Multimodal translation and interface for builders
TranslateGemma inherits the picture understanding stack of Gemma 3. The analysis staff evaluates picture translation on the Vistra benchmark. They choose 264 photos that every include a single textual content occasion. The mannequin receives solely the picture plus a immediate that asks it to translate the textual content within the picture. There is no such thing as a separate bounding field enter and no specific OCR step.
On this setting, TranslateGemma 27B improves MetricX from 2.03 to 1.58 and Comet22 from 76.1 to 77.7. The 4B variant reveals smaller however optimistic good points. The 12B mannequin improves MetricX however has a barely decrease Comet22 rating than the baseline. General, the analysis staff concludes that TranslateGemma retains the multimodal means of Gemma 3 and that textual content translation enhancements principally carry over to picture translation.
Key Takeaways
- TranslateGemma is a specialised Gemma 3 variant for translation: TranslateGemma is a set of open translation fashions derived from Gemma 3, with 4B, 12B and 27B parameter sizes, optimized for 55 languages by way of a two stage pipeline, supervised advantageous tuning then reinforcement studying with translation centered rewards.
- Coaching combines Gemini artificial information with human parallel corpora: The fashions are advantageous tuned on a combination of top of the range artificial parallel information generated by Gemini and human translated information, which improves protection for each excessive useful resource and low useful resource languages whereas preserving common LLM capabilities from Gemma 3.
- Reinforcement studying makes use of an ensemble of high quality estimation rewards: After supervised advantageous tuning, TranslateGemma applies reinforcement studying pushed by an ensemble of reward fashions, together with MetricX QE and AutoMQM, that explicitly goal translation high quality and fluency somewhat than generic chat habits.
- Smaller fashions match or beat bigger Gemma 3 baselines on WMT24++: On WMT24++ throughout 55 languages, all TranslateGemma sizes present constant enhancements over Gemma 3, with the 12B mannequin surpassing the 27B Gemma 3 baseline and the 4B mannequin reaching high quality akin to the 12B baseline, which reduces compute necessities for a given translation high quality stage.
- Fashions retain multimodal skills and are launched as open weights: TranslateGemma retains Gemma 3 picture textual content translation capabilities and improves efficiency on the Vistra picture translation benchmark, and the weights are launched as open fashions on Hugging Face and Vertex AI, enabling native and cloud deployment.
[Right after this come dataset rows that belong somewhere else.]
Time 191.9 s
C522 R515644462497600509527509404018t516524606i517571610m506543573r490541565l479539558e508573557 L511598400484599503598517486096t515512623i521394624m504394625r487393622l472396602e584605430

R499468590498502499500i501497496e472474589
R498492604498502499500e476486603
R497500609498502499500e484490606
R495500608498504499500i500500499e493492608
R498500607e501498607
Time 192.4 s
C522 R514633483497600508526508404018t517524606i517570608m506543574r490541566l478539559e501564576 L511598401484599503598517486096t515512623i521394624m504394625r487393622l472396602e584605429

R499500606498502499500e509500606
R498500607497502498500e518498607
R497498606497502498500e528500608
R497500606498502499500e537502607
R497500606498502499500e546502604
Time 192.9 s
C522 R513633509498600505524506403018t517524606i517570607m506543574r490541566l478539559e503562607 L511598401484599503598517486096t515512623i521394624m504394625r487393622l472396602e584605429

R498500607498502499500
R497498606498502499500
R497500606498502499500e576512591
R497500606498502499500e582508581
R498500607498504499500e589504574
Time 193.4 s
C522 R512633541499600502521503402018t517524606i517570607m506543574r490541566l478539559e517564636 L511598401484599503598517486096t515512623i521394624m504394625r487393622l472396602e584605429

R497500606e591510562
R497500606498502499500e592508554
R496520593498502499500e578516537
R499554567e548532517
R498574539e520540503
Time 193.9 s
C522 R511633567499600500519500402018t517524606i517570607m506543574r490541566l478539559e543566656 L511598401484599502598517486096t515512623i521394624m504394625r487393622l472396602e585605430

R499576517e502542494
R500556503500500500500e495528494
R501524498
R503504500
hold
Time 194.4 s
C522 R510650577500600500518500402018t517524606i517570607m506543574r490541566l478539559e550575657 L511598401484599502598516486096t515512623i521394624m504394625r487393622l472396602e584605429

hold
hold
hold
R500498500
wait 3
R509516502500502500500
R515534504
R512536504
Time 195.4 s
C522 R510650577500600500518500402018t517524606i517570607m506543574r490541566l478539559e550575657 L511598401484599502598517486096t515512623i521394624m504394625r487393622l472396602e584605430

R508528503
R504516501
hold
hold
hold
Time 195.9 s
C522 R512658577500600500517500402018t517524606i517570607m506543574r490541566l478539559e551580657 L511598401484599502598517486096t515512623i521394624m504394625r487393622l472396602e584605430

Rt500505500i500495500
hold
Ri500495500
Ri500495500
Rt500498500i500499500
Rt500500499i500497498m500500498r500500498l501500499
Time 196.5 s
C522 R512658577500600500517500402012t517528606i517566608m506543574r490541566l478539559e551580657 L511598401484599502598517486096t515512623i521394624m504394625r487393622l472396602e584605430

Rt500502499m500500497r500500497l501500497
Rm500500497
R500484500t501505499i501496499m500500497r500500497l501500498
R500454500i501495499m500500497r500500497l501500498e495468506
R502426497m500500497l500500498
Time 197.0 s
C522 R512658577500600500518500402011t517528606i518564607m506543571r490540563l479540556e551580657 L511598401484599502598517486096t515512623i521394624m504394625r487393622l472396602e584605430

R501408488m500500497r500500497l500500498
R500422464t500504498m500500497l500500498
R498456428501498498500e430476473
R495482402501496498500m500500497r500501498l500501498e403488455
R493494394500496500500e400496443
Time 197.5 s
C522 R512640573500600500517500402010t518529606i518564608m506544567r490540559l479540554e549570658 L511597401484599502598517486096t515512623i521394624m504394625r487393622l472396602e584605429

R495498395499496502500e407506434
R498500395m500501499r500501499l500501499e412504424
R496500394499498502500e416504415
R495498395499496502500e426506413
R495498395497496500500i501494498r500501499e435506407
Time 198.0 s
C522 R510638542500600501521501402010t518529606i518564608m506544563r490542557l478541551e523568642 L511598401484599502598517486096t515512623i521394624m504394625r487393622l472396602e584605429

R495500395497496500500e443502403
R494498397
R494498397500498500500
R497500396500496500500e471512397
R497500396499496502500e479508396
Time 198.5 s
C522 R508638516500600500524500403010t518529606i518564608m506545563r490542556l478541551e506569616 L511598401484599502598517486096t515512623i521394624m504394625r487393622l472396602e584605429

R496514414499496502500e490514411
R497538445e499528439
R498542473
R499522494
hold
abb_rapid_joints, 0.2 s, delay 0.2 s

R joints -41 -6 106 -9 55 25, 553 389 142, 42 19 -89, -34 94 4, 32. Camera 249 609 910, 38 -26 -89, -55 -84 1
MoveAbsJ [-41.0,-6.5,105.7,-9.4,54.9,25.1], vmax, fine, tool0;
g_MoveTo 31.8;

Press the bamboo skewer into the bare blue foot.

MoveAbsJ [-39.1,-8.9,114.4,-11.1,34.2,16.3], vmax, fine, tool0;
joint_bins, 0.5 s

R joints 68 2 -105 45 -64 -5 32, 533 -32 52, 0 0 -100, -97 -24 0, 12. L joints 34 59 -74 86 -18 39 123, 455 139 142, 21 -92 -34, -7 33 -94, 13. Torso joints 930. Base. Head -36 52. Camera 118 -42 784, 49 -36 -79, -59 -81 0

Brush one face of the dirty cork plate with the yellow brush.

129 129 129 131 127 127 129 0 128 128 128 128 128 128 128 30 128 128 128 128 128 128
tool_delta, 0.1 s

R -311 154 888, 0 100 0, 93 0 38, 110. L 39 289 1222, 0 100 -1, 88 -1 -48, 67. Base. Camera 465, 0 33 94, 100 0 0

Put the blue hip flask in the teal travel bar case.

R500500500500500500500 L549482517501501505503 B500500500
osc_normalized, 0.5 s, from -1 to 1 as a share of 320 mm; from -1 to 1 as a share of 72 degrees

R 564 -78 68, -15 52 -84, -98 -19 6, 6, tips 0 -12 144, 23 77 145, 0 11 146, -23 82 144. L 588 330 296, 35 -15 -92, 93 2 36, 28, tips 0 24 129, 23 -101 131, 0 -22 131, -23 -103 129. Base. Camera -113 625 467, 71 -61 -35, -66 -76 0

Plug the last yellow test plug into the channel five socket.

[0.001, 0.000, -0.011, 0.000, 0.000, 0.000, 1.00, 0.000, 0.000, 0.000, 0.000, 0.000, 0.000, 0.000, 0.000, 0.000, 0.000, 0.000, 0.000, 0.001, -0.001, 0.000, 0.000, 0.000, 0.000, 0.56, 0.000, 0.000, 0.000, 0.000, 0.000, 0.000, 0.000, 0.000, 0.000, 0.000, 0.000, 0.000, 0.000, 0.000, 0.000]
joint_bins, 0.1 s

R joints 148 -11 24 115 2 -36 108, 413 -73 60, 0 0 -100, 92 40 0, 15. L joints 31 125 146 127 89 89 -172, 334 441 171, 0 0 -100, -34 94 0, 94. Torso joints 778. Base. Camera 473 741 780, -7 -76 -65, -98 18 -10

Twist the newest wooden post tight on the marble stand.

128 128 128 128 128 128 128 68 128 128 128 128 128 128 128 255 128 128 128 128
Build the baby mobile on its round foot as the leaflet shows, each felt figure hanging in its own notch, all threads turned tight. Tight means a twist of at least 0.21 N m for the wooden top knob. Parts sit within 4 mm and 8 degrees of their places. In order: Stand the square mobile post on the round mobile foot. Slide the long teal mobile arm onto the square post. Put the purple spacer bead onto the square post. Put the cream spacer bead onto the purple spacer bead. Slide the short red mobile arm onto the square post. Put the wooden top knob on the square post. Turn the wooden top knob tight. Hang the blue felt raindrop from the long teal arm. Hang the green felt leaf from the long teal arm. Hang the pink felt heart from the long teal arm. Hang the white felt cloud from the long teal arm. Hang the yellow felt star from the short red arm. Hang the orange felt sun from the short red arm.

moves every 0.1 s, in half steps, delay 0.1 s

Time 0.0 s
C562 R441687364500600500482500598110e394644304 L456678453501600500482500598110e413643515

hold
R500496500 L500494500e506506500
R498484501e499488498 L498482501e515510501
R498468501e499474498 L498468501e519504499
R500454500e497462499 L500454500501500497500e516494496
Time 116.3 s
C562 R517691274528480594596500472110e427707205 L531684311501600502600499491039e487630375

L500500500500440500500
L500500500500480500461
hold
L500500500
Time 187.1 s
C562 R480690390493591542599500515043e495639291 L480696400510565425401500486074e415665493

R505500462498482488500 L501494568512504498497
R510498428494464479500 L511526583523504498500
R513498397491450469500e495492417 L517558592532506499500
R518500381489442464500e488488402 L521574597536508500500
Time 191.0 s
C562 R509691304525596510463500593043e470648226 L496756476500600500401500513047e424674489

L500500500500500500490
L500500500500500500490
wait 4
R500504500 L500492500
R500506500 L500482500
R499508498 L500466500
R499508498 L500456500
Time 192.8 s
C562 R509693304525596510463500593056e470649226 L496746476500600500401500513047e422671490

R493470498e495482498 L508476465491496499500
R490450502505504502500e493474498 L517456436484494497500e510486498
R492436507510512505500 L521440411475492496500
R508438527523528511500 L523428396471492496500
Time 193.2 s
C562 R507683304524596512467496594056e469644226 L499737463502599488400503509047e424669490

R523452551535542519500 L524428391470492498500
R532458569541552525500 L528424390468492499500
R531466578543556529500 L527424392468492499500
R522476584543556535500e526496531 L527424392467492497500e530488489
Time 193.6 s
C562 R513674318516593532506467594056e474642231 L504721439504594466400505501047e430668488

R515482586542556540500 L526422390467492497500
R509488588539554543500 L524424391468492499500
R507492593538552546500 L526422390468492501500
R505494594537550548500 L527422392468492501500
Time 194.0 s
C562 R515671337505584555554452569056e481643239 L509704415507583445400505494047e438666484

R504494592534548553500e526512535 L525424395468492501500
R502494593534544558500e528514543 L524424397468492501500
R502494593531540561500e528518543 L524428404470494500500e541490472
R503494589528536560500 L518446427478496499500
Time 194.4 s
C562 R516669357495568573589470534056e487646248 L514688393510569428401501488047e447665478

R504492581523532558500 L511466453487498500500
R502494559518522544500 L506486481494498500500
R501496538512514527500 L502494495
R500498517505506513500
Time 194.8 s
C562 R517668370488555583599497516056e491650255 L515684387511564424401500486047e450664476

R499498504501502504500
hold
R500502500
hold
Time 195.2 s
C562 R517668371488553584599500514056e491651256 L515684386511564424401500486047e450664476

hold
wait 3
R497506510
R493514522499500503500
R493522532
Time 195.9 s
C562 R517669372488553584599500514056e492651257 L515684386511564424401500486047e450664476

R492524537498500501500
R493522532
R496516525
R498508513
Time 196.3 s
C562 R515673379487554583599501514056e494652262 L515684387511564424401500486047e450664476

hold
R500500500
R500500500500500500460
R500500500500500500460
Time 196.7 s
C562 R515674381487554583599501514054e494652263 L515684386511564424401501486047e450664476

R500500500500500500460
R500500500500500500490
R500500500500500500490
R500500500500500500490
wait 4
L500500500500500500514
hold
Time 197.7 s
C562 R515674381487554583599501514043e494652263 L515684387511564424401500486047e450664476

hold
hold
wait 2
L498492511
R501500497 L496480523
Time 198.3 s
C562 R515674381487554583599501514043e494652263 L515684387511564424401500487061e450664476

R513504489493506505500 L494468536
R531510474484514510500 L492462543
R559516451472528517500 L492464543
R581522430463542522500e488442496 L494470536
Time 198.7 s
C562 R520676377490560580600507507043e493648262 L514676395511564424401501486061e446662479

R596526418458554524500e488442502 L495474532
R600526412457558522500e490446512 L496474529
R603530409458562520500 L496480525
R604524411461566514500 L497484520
Try the Paper, Mannequin Weights and Technical particulars. Additionally, be at liberty to observe us on Twitter and don’t overlook to hitch our 100k+ ML SubReddit and Subscribe to our Publication. Wait! are you on telegram? now you may be a part of us on telegram as properly.
Asif Razzaq is the CEO of Marktechpost Media Inc.. As a visionary entrepreneur and engineer, Asif is dedicated to harnessing the potential of Synthetic Intelligence for social good. His most up-to-date endeavor is the launch of an Synthetic Intelligence Media Platform, Marktechpost, which stands out for its in-depth protection of machine studying and deep studying information that’s each technically sound and simply comprehensible by a large viewers. The platform boasts of over 2 million month-to-month views, illustrating its recognition amongst audiences.